Les singularités de cette sorte, ce petit pays les accumule à loisir.

Il est le champion de la biodiversité animale et végétale. Le nombre d’espèces qui y vivent est supérieur à celles dénombrées aux Etats-Unis sur une surface égale au dixième de la France. Du coup, 27% du territoire est protégé et l’écotourisme est le maître mot des dirigeants.

Beaucoup d’oiseaux, de mammifères, de plantes donc mais pas un seul militaire. Eliminés, tous, avec la suppression de l’armée en 1948 pour mettre fin aux coups d’Etat. Avec succès depuis cette date.

La population est si blanche de peau que Rose et Raoul Piche, bien bronzés depuis leur arrivée sur ce continent, passent aisément pour des natifs du lieu. Les noirs de la côte Caraïbe, longtemps interdits de séjour ailleurs, sont restés cantonnés là bas.

Dimanche dernier, Rose et Raoul ont cru original d’aller se promener dans la vallée d’Orosi près de Cartago. A 17h ils ont découvert que tous les habitants de San José, la capitale proche, avaient eu la même idée. D’où d’interminables embouteillages de fin d’après midi comme dans la forêt de Fontainebleau. Tant de voitures dans un si petit pays?

Vivant sous l’ombre tutélaire du grand frère américain le Costa Rica en a adopté bien des travers.

Aussi, pour manger Rose et Raoul ont-ils décidé de boycotter tout ce qui ressemble à de la restauration rapide à la Mac Do.

Pas facile. Dans les deux rues les plus fréquentées de San José, ils ont successivement renoncé à Burger King, Taco Bell, Billy Boy, KFC, Hamburger Factory, Pap John’s, Church’s chicken, Spoon, Hamburger City, Pizza Hut et d’autres encore pour aller déguster un ceviche (poisson cuit au citron) dans un estaminet du marché central.

Le paradoxe, mais en est-ce vraiment un ? étant que la qualité des mets est directement proportionnelle à la pauvreté de la gargote où ils sont servis.

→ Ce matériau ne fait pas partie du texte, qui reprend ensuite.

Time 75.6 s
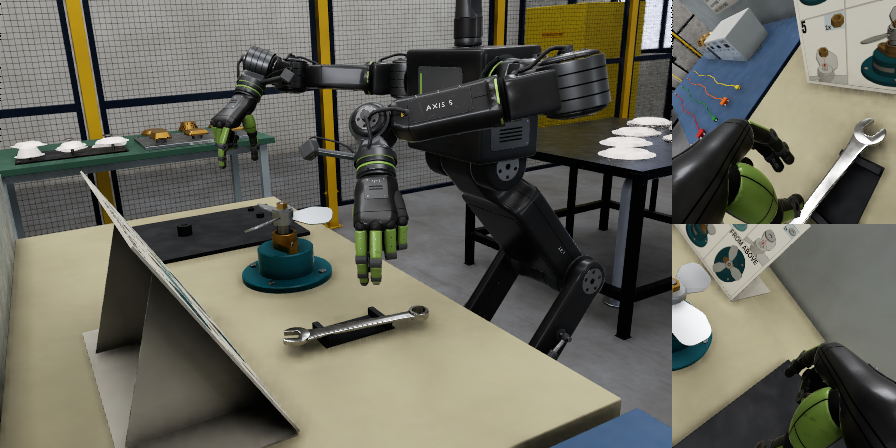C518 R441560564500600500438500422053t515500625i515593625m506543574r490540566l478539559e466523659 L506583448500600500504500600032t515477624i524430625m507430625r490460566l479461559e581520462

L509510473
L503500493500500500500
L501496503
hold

Avec parfois, en prime, un match de foot à la télé. Comme hier soir quand le Costa Rica a écrasé la Jamaïque 3-0. Ambiance.

En Amérique centrale, Rose et Raoul sont loin des délices des cuisines Indienne, Thaï, Vietnamienne. Par chance la grippe aviaire est inconnue ici et c’est tant mieux car la protéine reine est le poulet servi partout accompagné de riz et de haricots rouges.

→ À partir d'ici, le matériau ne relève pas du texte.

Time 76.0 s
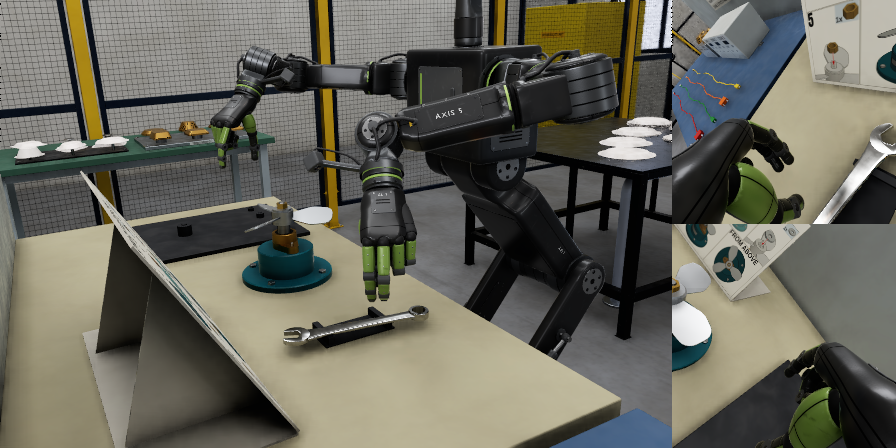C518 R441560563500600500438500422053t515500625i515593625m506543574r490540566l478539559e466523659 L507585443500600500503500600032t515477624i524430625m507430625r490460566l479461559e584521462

Autre déception pour Raoul, l’indigence de la presse (Al Dia, La Nacion, Extra (le pire!!), La Prensa Libre).

Alors que l’an passé il se régalait avec la presse indienne, vive, engagée, polémique, la presse du Costa Rica comme celle du Panama sont à un niveau qui ferait passer “Midi Libre” pour l’égal du “New York Times”.

Grand pays, grande presse? Petit pays, petite presse? Heureusement, un saut à l’Alliance française de San José a permis aux Piche de se ressourcer. Ils y ont appris la sévère condamnation d’Alain Juppé et ont frémi en songeant qu’ils avaient failli ignorer un fait de cette ampleur.

Voyager n’est pas sans risque!

Mais, ouf! cette fois encore les Piche ont évité le pire.